From CS294-10 Visualization Sp11
I thought it would be interesting to analyze Community Health Status Indicators provided by the Department of Health and Human Services Centers for Disease Control and Prevention. These data contain 200 measures for each of the 3,141 United States counties. Data from the Centers for disease control was relatively easy to work with. It came in CSV format which imported into Tableau quite easily, however the format of the data (those fields with no data containing negative numbers) made some modifications necessary.
What are the significant health concerns in different parts of the United States? First I thought it would be useful to look at the over all "Leading Cause of Death" for each state. To do this I put the State Name in "columns" and all of the causes of death in Rows. This gave a huge number of small multiples that were not very useful (it also took a while to compile).
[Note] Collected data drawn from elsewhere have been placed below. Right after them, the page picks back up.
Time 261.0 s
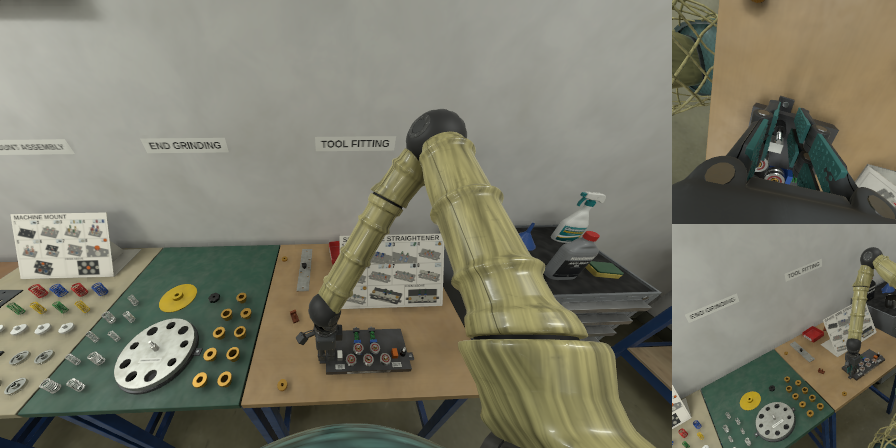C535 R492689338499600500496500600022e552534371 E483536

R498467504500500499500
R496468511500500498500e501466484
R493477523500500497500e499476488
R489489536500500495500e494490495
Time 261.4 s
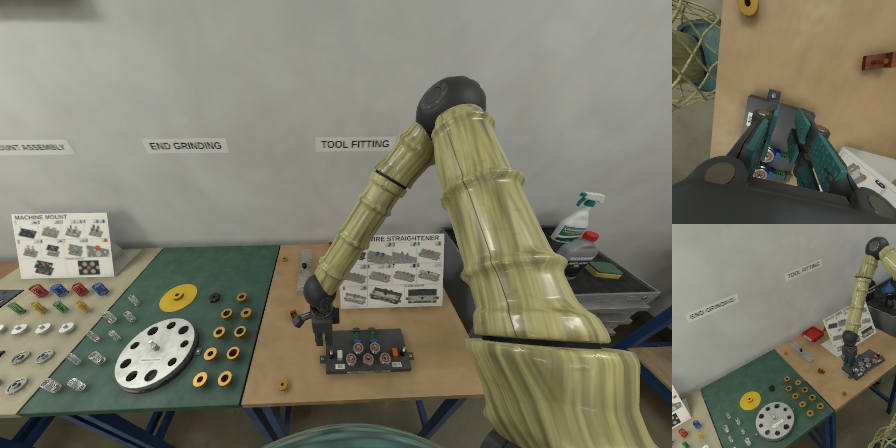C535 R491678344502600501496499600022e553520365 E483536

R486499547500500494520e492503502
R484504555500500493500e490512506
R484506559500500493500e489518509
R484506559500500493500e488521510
I think filters are going to be necessary to get a good overview of this data.
Ok, let's just see leading causes of death in the United States...Which gives us negative numbers...that is weird, certainly not what one would expect from "leading causes of death." There must be something going on with the data. After some investigating it turns out that counties without data are indicated with negative numbers (-1111 or -2222), very helpful Centers for Disease Control. Ok need to remove the negative numbers in order to get accurate sums of "leading causes of death."
But this is not too useful since it's just a table of numbers. In order to get a better sense of the leading causes of death overall, by age group and by ethnic group I'll need to group some of this data.
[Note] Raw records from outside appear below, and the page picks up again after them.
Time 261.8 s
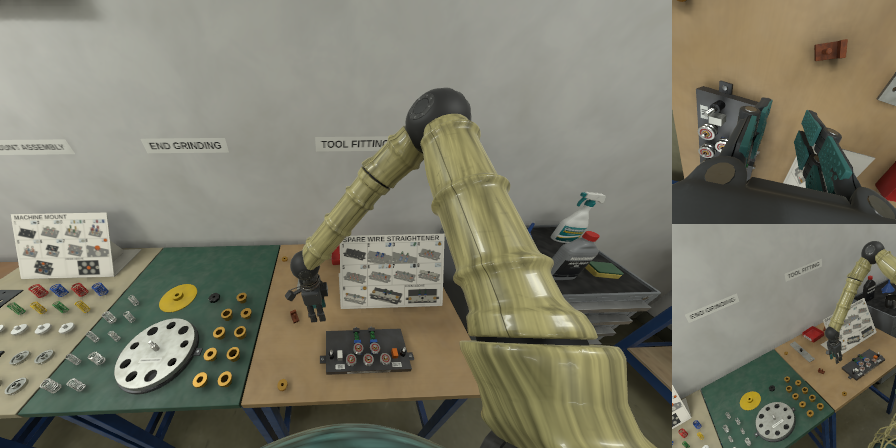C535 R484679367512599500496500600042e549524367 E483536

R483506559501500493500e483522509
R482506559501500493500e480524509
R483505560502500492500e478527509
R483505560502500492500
I cannot figure out how to group these data points...I'm going to move on to risk factors.
What risk factors are important in which parts of the country?
Ok, was able to plot average obesity rates across counties in each state in a bar graph and sort by highest to lowest obesity rate:
Was also able to plot the obesity rates on a map:
It would be useful to see dots or bars for each of the risk factors in one graph... Still trying to get each risk factor side by side on a map, but I was able to map the average % of population that doesn't exercise to the color of each dot. This is going a little better than before, so I think I'll quit now while I'm ahead and come back to this a little later.
Tried for quite a while to get multiple risk factors on one map but only succeeded in showing obesity and exercise. That being said I was able to optimize the map a bit to show more clearly the relationship between obesity, exercise and location. I am running into "resource exceeded" errors now. I'm going to try restarting to see if that fixes anything. Apparently not, now I can't even load the image...
Ok, was able to modify the query to be a little less complicated and now it's working again.
Here is the optimized obesity by exercise plot.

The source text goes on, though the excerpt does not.